Kissin ou la maturité

par

Franz Schubert : Sonate pour piano, op. 53, D 850
Alexander Scriabin : Sonate-Fantaisie n° 2, op. 19, Etudes, op. 8, nos. 2 - 4 - 5 - 8 - 9 - 11 - 12
Après quelques années d'absence à Bruxelles, le pianiste russe Evgeny Kissin nous revient avec un programme autour de Schubert et Scriabin, des compositeurs qui lui ressemblent. Schubert pour la solitude et Scriabin pour la passion. On se souvient de son parcours : celui d’un grand prodige de l'école russe; il commence le piano à 2 ans, fait ses débuts avec orchestre à 10 ans, rencontre Karajan à 17 ans et l'émeut aux larmes. Depuis, il court le monde. A quarante ans, il n'est plus le jeune virtuose qu'il était ni le broyeur d'ivoire qu'il fut un temps. 
Dans la grande Sonate en ré majeur de Schubert, on a pu apprécier le contrôle parfait de toutes les voix, une clarté impeccable et surtout un grand lyrisme. Kissin fait partie des pianistes romantiques du vingtième siècle : Horowitz, Arrau, Rubinstein. Il est d'une grande sensibilité, d'une grande honnêteté de jeu et n'en fait jamais trop.

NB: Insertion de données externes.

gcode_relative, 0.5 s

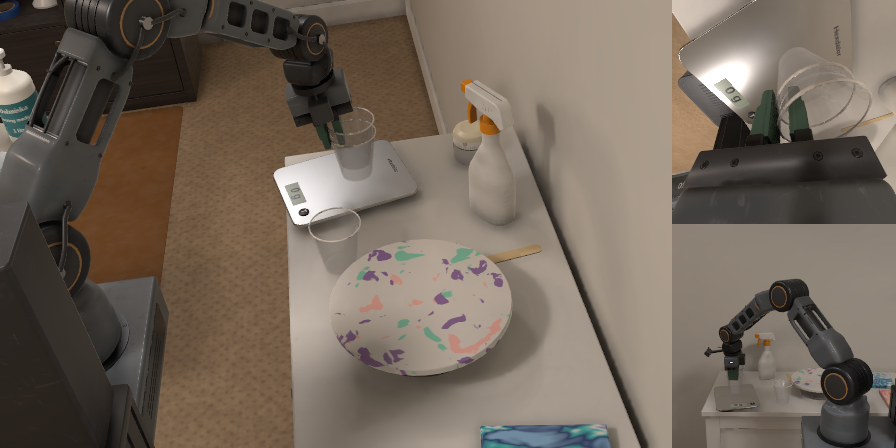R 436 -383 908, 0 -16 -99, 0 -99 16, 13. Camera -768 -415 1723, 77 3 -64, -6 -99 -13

Schubert pose problème à bon nombre d'interprètes : un classique? un romantique? un mélange des deux ? Kissin le joue simplement, délicatement et avec une passion qui n'est pas dans l'explosion sonore; une violence tout en retenue. Il a le jeu juste, sans lamentations, mais pas non plus d'urgence. Les divines longueurs schubertiennes prennent sous ses doigts tout leur sens. Les solitudes de Schubert et de Kissin se retrouvent. La deuxième partie du concert était consacrée à un de ses compositeurs favoris : Alexander Scriabin. Pas le Scriabin des dernières années inspiré par des théosophies et mystiques absconses; le pianiste russe a choisi d'illustrer son compatriote en choisissant des pièces de jeunesses encore sous l'influence romantique. Dès les premières notes de la Deuxième Sonate on a compris que Kissin est en connexion parfaite avec ce Scriabin-là. Pas de romantisme exacerbé, pas de "son" trop russe comme il aurait pu en avoir dans Rachmaninov. Le son scriabinien va chercher dans le romantisme certes, mais plus vers la finesse française, la poésie douce et une grande délicatesse de toucher. Le deuxième mouvement est plein de fougue, d'emportement et d'électricité ! Que dire des Études opus 8 ? Redoutables, elles demandent une grande finesse comme les Études de Chopin, ces bijoux de poésie. Kissin fut généreux de bis et nous a offert une belle Sicilienne de Bach très timbrée et souple ainsi qu'une Polonaise Héroïque de Chopin phénoménale, pleine de panache, d'énergie et de contrastes.
Kissin nous est revenu grand, mature et distingué.